In equal measure, she was also tasked with being helpful. Whereas Kal-El was given no instructions for what to do on Earth (it's really hard to engage with babies about truth and justice), Kara was given a mission as a dying wish. So she has this obligation to service while feeling this complicated emotional sting of being sent away. And, of course, she doesn't always think about her family the same way a daughter might feel about being sent to boarding school by cold parents, but the feeling of being the last daughter of Krypton is still there. She lived. They perished. She has a cousin who only knows Earth. She's alone with her memories of a place that has been wiped from time.

So it makes sense that her dedication to serving the squishy humans with powers she didn't ask for would be so strong and so wrapped up in this deep-seated emotional baggage. It's these kinds of things that make a Kryptonian character interesting.
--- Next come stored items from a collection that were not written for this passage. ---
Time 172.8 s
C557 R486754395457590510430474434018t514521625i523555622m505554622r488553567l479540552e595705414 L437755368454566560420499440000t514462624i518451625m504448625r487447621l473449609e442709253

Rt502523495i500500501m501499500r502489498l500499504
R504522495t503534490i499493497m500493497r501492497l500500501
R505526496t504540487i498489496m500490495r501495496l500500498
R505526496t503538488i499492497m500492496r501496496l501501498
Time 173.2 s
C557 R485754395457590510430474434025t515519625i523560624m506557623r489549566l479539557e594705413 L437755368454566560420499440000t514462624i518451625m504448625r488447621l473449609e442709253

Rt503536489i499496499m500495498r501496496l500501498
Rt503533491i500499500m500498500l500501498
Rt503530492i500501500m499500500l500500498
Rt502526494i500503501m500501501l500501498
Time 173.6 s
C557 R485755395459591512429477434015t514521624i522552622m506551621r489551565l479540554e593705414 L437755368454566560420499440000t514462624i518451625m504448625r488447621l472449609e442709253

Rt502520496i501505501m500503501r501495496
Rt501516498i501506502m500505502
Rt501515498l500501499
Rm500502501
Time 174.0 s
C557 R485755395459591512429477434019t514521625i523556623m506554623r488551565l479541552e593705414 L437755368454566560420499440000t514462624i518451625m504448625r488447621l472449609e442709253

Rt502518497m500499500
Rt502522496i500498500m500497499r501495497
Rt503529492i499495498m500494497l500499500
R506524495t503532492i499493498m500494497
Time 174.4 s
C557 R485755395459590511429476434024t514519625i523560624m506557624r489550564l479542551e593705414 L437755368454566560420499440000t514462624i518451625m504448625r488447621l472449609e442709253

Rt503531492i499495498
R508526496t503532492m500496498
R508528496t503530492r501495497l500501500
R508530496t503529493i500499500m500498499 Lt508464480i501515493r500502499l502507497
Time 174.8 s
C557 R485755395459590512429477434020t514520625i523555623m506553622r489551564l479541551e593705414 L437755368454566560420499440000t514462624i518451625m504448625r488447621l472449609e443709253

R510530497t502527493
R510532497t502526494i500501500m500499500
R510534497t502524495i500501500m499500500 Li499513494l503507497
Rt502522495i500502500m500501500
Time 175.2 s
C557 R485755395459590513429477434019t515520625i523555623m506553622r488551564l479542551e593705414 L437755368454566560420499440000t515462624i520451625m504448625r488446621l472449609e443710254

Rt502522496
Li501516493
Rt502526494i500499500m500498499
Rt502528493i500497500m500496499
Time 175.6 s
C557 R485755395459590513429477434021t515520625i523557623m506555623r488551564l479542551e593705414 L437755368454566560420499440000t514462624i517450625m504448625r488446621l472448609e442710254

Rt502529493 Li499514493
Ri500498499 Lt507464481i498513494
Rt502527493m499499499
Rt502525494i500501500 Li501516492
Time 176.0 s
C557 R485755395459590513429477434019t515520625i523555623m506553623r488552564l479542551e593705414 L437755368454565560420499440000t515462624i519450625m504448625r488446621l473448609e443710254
Through all their strength and invincibility, they can still be vulnerable. It's not all punching contests and unwavering self-righteousness. They're also fractured and struggling to understand the universe. And so, yes, the White Martian might accuse Supergirl of being a fragile little snowflake with her whining and her feelings but that frailty and honesty of character is what connects her to the world and connects us to her.

Also: screw a White Martian. Those guys are just the living worst.